[geonames] Storing NFD normalized names and sorting case-insensitive in order to group everything with the same normalized name together

2015-07-05 15:56:46 -04:00
parent a08d59c277
commit acd5d07d17
1 changed files with 12 additions and 5 deletions
--- a/scripts/geodata/geonames/create_geonames_tsv.py
+++ b/scripts/geodata/geonames/create_geonames_tsv.py
@@ -11,6 +11,8 @@ import sys
 import requests
 import pycountry

+import unicodedata
+
 import urllib
 import urlparse

@@ -328,12 +330,15 @@ def normalize_display_name(name):
    return abbreviated_saint_regex.sub('Saint', name).replace('&', 'and')


+def utf8_normalize(s, form='NFD'):
+    return unicodedata.normalize(form, s)
+
+
 def get_wikipedia_titles(db):
    d = defaultdict(list)

    cursor = db.execute(wikipedia_query)

-    i = 1
    while True:
        batch = cursor.fetchmany(BATCH_SIZE)
        if not batch:
@@ -342,7 +347,7 @@ def get_wikipedia_titles(db):
        for (url, geonames_id, is_preferred) in batch:
            title = normalize_wikipedia_url(safe_encode(url))
            if title is not None and title.strip():
-                title = normalize_name(title)
+                title = utf8_normalize(normalize_name(title))
                d[title.lower()].append((geonames_id, int(is_preferred or 0)))

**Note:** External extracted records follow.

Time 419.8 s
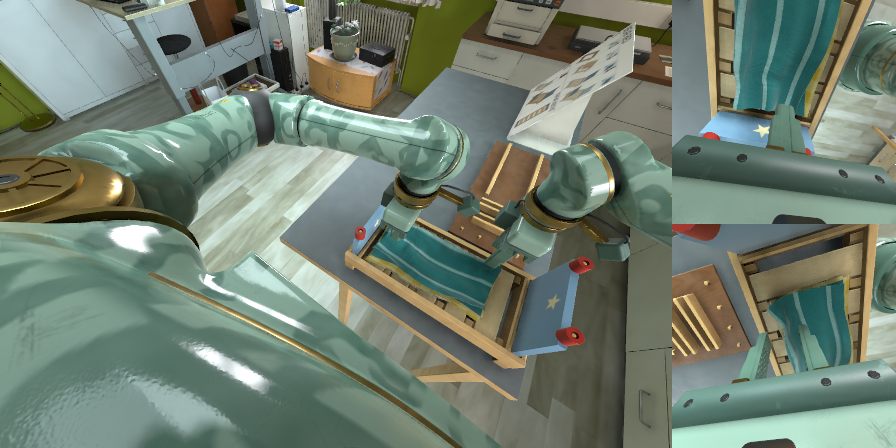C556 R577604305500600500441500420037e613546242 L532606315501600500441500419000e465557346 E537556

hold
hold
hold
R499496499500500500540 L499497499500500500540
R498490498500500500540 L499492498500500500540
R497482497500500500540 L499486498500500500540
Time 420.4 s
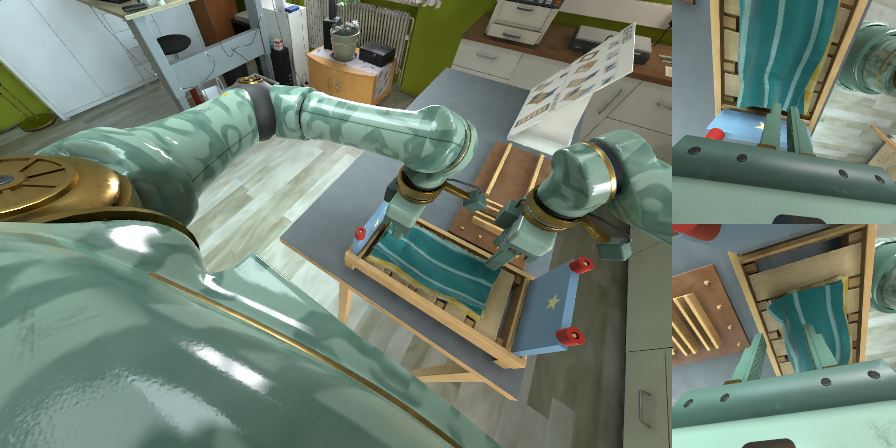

    return {title: sorted(values, key=operator.itemgetter(1), reverse=True)
@@ -400,14 +405,16 @@ def create_geonames_tsv(db, out_dir=DEFAULT_DATA_DIR):

                geonames_id = row[GEONAMES_ID_INDEX]

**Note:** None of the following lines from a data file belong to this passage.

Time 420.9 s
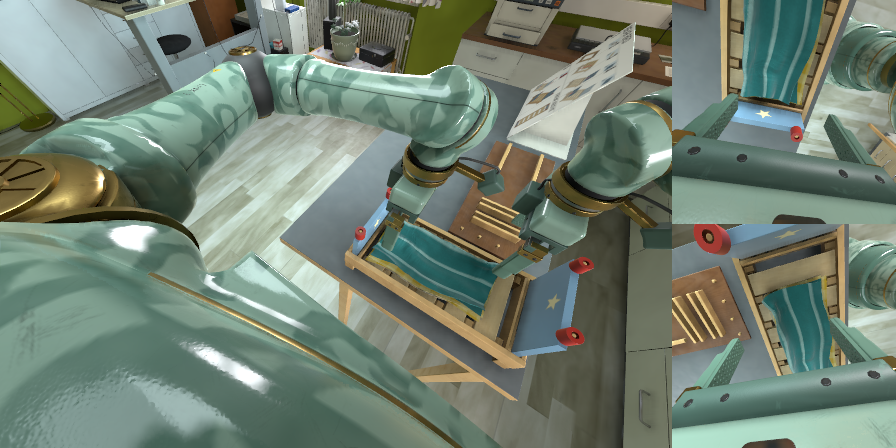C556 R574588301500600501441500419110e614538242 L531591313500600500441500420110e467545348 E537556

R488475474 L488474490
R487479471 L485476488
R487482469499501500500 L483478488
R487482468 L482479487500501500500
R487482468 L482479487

-                name = safe_decode(row[NAME_INDEX])
-                canonical = safe_decode(row[CANONICAL_NAME_INDEX])
+                name = utf8_normalize(safe_decode(row[NAME_INDEX]))
+                canonical = utf8_normalize(safe_decode(row[CANONICAL_NAME_INDEX]))
                row[POPULATION_INDEX] = int(row[POPULATION_INDEX] or 0)

                have_wikipedia = False

                wikipedia_entries = wiki_titles.get(name.lower(), wiki_titles.get(normalize_name(name.lower()), []))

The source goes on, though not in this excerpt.